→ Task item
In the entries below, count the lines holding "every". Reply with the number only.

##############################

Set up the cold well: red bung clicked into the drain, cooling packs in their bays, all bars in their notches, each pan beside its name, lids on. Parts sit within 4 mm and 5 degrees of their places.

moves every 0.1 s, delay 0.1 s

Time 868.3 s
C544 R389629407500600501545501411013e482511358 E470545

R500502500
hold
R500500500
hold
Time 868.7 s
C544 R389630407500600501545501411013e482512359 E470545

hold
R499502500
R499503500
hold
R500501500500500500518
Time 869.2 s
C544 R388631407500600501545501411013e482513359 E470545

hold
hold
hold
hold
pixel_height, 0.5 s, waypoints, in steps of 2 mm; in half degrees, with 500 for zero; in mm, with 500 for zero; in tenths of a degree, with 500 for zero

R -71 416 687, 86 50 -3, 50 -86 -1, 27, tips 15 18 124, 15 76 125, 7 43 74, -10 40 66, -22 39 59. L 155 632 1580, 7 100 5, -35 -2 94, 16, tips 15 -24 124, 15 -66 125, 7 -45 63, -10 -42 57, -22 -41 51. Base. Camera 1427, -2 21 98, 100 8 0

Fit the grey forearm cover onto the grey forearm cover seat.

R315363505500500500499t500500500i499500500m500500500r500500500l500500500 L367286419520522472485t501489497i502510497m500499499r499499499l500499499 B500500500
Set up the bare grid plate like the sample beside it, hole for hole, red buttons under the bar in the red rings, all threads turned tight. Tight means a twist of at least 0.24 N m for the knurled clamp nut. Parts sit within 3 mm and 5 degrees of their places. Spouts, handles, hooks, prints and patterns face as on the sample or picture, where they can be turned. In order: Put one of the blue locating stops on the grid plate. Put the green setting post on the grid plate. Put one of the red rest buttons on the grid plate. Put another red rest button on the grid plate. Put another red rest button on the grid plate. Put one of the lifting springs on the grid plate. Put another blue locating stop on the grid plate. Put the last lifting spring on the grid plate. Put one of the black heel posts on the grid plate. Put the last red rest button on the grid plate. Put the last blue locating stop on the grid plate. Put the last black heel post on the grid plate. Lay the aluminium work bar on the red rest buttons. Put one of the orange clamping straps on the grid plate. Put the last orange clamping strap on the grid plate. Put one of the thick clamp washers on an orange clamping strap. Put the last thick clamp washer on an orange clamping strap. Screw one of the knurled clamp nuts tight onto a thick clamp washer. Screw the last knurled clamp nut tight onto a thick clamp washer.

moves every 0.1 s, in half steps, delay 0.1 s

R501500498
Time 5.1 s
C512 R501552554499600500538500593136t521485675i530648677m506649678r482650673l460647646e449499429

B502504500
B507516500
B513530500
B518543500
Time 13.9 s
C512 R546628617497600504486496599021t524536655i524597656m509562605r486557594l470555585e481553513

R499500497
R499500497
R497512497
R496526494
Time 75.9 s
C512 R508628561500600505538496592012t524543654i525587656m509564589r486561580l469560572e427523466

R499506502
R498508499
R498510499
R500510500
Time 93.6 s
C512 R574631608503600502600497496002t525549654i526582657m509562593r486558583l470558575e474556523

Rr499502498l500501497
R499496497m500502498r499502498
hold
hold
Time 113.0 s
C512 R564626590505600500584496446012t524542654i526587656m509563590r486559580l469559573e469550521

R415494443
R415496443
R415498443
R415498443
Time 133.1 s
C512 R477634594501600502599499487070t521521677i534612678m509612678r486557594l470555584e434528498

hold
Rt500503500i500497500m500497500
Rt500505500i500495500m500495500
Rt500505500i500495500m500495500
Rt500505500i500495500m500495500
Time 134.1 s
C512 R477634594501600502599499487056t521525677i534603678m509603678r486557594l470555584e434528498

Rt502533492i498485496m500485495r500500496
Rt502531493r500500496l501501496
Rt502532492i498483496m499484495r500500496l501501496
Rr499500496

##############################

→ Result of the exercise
2